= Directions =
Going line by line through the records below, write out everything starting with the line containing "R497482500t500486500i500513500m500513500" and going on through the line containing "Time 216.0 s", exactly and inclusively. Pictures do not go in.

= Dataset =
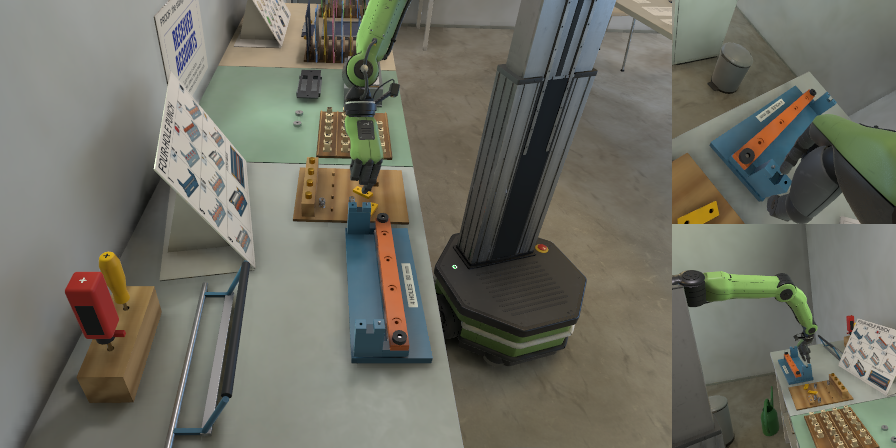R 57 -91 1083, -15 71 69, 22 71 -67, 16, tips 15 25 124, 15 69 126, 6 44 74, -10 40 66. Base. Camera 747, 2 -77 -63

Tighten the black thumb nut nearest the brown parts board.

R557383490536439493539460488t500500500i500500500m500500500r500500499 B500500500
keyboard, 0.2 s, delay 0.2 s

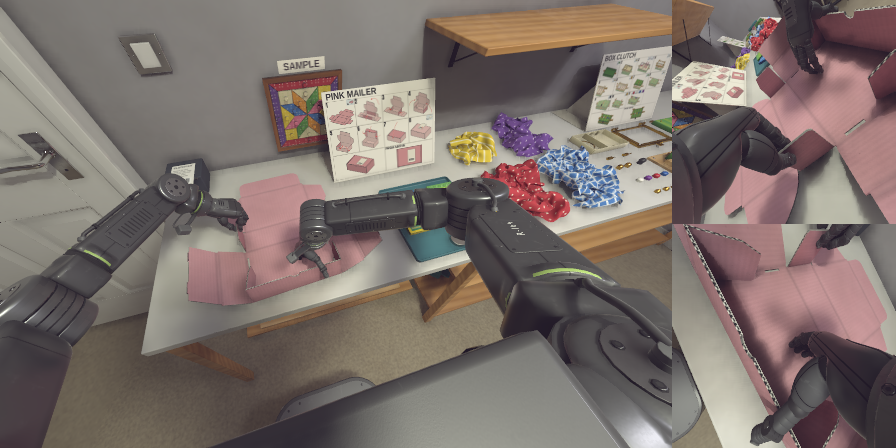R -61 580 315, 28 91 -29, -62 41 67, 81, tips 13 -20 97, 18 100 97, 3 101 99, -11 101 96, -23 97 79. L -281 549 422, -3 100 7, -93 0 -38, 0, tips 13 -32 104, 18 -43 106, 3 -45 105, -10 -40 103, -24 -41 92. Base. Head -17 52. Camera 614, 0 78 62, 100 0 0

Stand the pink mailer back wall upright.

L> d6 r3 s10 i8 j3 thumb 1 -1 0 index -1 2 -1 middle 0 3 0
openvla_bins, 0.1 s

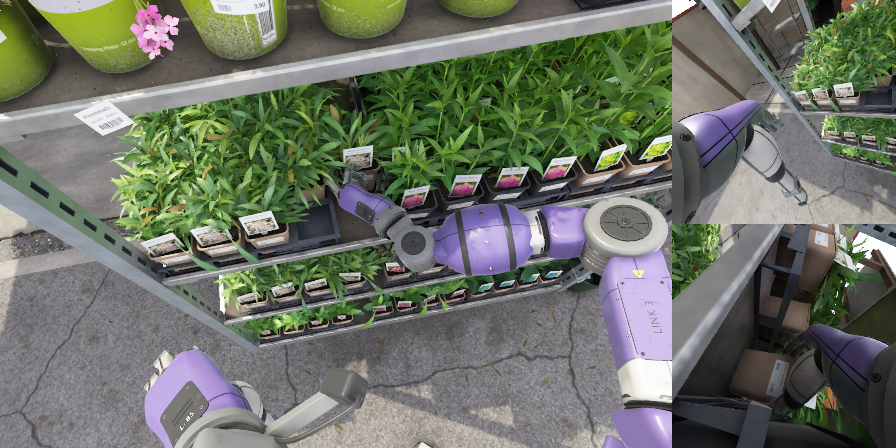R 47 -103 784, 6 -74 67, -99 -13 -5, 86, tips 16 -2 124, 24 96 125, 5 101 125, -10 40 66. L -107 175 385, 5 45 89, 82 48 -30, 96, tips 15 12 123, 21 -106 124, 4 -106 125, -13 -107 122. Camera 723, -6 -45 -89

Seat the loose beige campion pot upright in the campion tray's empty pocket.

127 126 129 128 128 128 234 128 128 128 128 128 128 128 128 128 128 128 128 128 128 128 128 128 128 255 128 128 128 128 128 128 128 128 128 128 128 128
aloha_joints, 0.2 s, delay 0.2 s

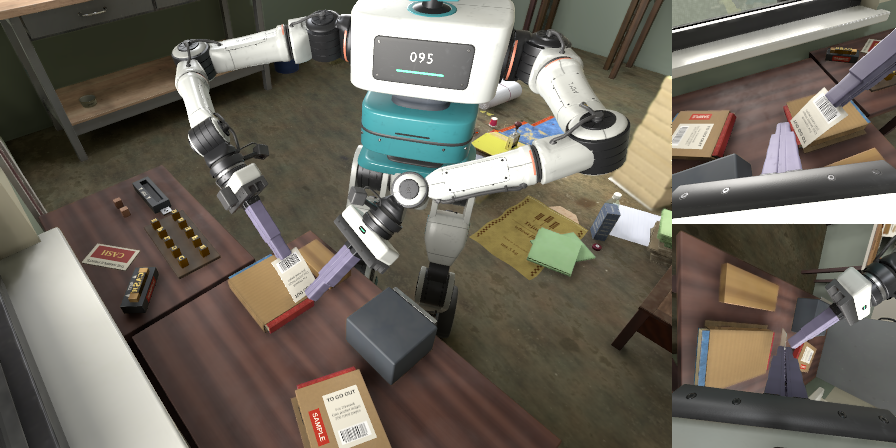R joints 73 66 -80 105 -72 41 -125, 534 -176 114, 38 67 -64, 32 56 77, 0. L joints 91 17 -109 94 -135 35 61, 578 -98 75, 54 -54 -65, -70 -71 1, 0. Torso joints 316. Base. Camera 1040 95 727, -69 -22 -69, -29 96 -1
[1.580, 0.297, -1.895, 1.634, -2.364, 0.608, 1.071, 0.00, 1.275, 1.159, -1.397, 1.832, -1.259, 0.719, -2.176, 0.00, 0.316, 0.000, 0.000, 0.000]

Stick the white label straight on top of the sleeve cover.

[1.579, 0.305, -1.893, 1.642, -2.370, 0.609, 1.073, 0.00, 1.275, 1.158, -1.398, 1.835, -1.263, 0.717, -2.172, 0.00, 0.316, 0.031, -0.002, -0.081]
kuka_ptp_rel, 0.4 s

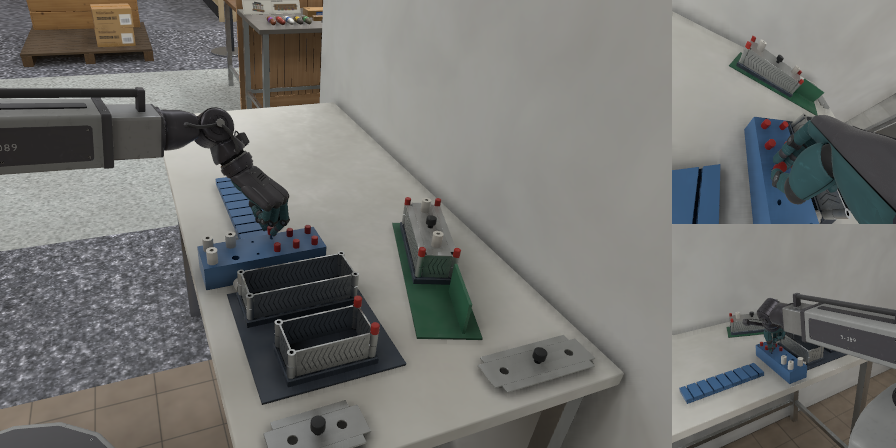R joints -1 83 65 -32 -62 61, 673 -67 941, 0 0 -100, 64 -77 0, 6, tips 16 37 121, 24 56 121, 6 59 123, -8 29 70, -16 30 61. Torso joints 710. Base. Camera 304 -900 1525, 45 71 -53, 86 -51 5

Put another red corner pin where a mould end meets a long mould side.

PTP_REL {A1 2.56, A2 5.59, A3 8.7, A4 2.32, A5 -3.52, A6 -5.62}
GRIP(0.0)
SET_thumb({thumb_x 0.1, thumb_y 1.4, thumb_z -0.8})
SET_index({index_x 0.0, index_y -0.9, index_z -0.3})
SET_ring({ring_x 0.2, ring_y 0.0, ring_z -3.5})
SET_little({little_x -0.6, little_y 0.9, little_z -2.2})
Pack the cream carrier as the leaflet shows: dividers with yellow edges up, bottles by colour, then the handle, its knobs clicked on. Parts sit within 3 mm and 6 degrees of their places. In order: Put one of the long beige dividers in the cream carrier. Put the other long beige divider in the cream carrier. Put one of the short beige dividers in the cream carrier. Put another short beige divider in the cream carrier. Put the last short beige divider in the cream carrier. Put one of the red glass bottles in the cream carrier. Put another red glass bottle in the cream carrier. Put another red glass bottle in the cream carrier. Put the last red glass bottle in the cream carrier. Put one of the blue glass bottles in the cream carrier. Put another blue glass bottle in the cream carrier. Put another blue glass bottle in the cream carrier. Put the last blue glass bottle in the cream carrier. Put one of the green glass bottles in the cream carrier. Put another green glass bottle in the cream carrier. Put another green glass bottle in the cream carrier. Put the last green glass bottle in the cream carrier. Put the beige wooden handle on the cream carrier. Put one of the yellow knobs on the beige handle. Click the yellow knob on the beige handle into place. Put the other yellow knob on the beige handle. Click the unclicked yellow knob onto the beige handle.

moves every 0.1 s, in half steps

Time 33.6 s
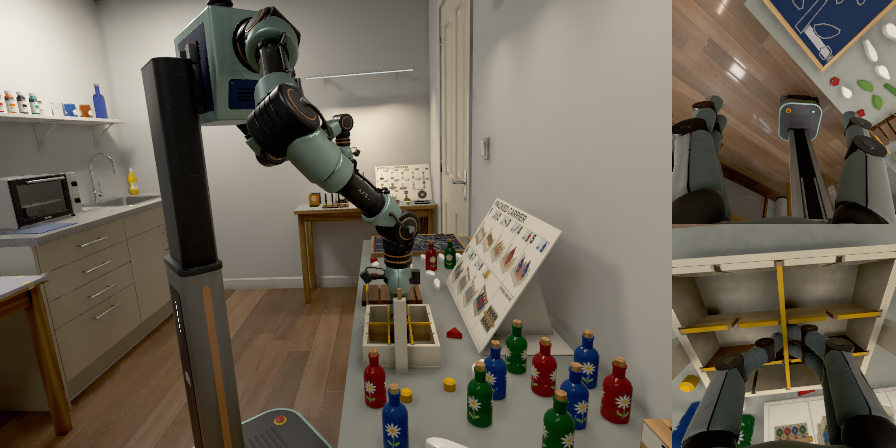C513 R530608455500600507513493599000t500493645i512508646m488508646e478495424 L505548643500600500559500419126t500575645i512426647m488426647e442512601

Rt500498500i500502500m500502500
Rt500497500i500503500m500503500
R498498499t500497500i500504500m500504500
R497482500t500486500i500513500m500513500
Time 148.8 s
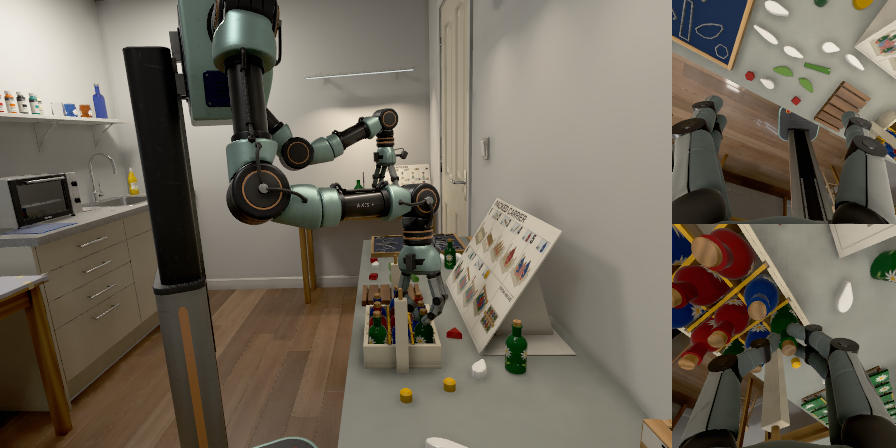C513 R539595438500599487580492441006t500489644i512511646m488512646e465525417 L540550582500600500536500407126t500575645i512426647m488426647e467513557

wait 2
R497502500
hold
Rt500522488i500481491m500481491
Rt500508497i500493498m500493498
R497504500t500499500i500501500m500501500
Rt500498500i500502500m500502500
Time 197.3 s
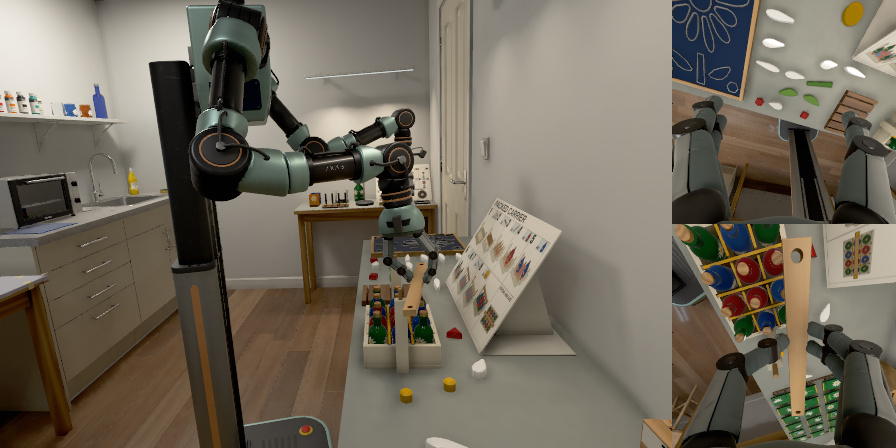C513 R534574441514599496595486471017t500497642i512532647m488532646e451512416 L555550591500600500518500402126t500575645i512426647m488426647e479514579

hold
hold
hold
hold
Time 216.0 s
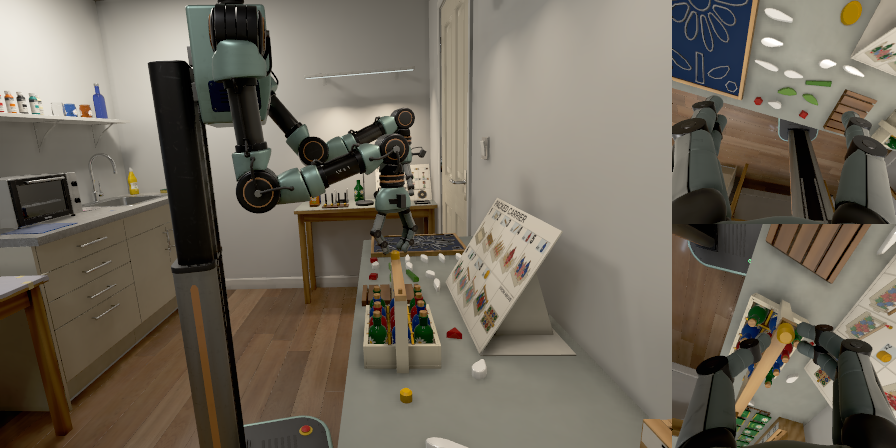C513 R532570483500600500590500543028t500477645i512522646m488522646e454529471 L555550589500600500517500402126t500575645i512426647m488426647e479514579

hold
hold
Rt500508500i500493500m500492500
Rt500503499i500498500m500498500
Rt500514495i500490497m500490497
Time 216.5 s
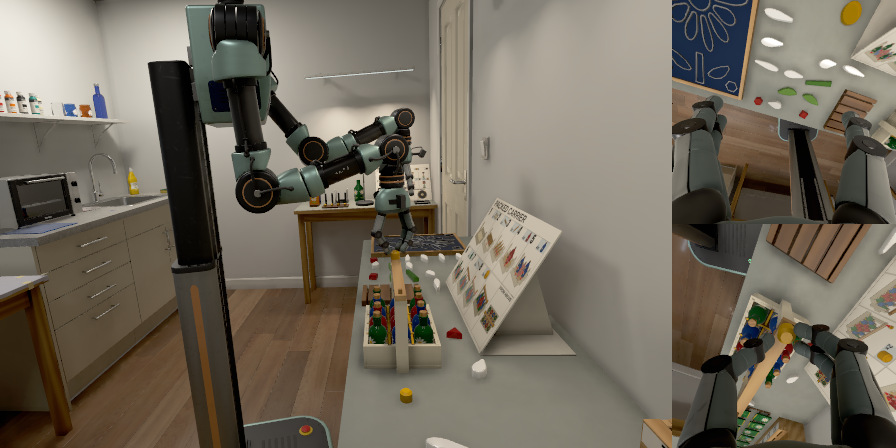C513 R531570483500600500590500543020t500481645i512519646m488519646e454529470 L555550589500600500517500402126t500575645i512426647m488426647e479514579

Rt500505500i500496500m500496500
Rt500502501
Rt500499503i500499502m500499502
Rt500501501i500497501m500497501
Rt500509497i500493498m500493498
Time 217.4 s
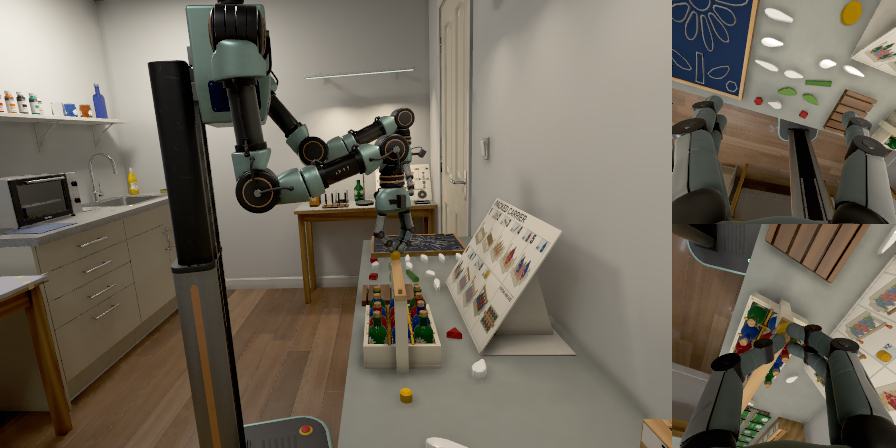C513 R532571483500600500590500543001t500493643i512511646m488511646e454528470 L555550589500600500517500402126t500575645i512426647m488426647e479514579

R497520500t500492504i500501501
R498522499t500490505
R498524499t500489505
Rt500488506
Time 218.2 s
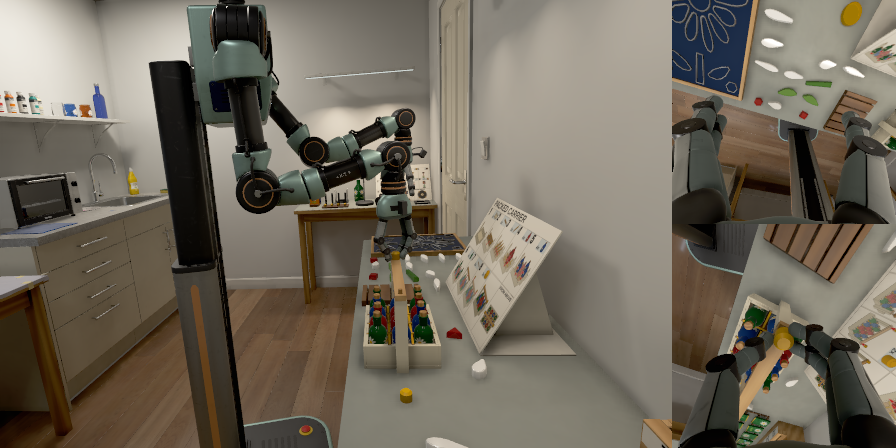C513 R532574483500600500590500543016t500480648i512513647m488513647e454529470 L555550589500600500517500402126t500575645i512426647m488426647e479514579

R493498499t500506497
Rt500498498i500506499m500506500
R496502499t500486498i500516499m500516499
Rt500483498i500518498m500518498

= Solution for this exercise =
R497482500t500486500i500513500m500513500
Time 148.8 s
C513 R539595438500599487580492441006t500489644i512511646m488512646e465525417 L540550582500600500536500407126t500575645i512426647m488426647e467513557

wait 2
R497502500
hold
Rt500522488i500481491m500481491
Rt500508497i500493498m500493498
R497504500t500499500i500501500m500501500
Rt500498500i500502500m500502500
Time 197.3 s
C513 R534574441514599496595486471017t500497642i512532647m488532646e451512416 L555550591500600500518500402126t500575645i512426647m488426647e479514579

hold
hold
hold
hold
Time 216.0 s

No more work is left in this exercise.